Va sul punto segnalato il costante orientamento di questa Corte secondo il quale l'inammissibilità del ricorso per cassazione preclude ogni possibilità di far valere e/o di rilevare di ufficio, ai sensi dell'art. 129 c.p.p., l'estinzione del reato per prescrizione (Sez. U, 22/03/2005, n. 23428, Bracale, Rv. 231164; nonchè Sez. U, 22/11/2000, n. 32, De Luca, Rv. 217266)).

Tanto sul rilievo che l'intervenuta formazione del giudicato sostanziale derivante dalla proposizione di un atto di impugnazione invalido perchè contrassegnato da uno dei vizi indicati dalla legge (art. 591, comma, 1, con eccezione della rinuncia ad un valido atto di impugnazione; art. 606, comma 3), preclude ogni possibilità sia di far valere una causa di non punibilità precedentemente maturata, sia di rilevarla di ufficio.
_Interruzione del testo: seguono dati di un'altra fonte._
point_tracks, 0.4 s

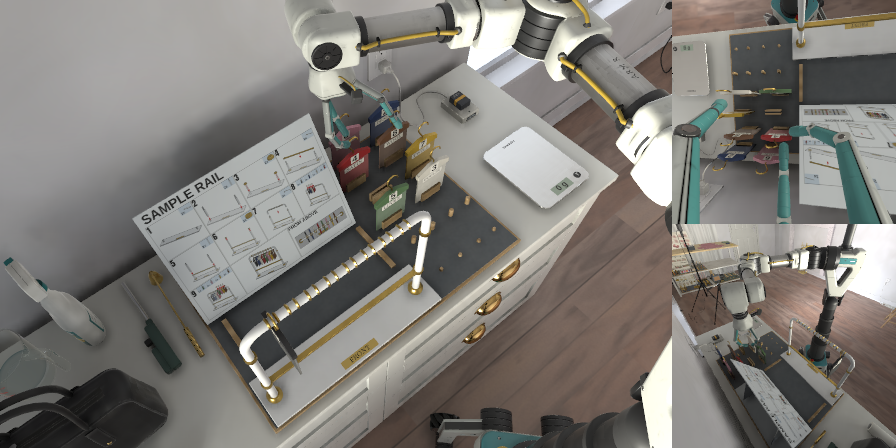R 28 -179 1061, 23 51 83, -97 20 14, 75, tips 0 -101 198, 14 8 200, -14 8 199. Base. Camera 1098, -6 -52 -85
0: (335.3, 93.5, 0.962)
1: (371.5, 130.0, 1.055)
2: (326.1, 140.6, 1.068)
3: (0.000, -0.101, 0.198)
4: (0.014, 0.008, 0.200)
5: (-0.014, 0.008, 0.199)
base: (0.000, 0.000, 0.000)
Ed infatti l'intrinseca incapacità dell'atto invalido di accedere davanti al giudice dell'impugnazione viene a tradursi in una vera e propria absolutio ab instantia, derivante da precise sequenze procedimentali, che siano in grado di assegnare alle cause estintive già maturate una loro effettività sul piano giuridico, divenendo altrimenti fatti storicamente verificatisi ma giuridicamente indifferenti per essersi già formato il giudicato sostanziale (cosi, in termini, Sez. U., Bracale cit.).
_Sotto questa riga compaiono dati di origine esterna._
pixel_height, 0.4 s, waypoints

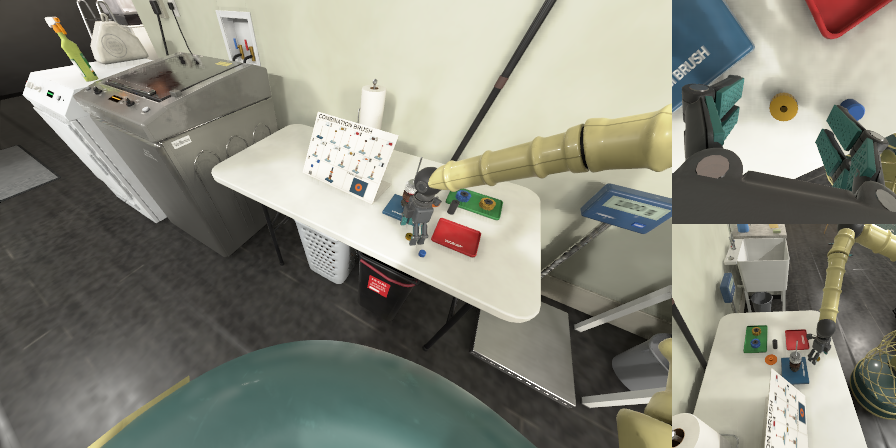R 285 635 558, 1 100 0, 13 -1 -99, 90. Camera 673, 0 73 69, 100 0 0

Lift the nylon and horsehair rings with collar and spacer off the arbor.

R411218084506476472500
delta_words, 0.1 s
5. Sulla base delle considerazioni che precedono, la Corte ritiene pertanto che il ricorso debba essere dichiarato inammissibile, con conseguente onere per il ricorrente, ai sensi dell'art. 616 c.p.p., di sostenere le spese del procedimento.

Tenuto, poi, conto della sentenza della Corte costituzionale in data del 13 giugno 2000, n. 186, e considerato che non vi è ragione di ritenere che il ricorso sia stato presentato senza "versare in colpa nella determinazione della causa di inammissibilità", si dispone che il ricorrente versi la somma, determinata in via equitativa, di Euro 1.000,00 in favore della Cassa delle Ammende.

P.Q.M.

Dichiara inammissibile il ricorso e condanna il ricorrente al pagamento delle spese processuali e della somma di Euro 1.000,00 in favore della Cassa delle Ammende.

Così deciso in Roma, il 3 luglio 2014.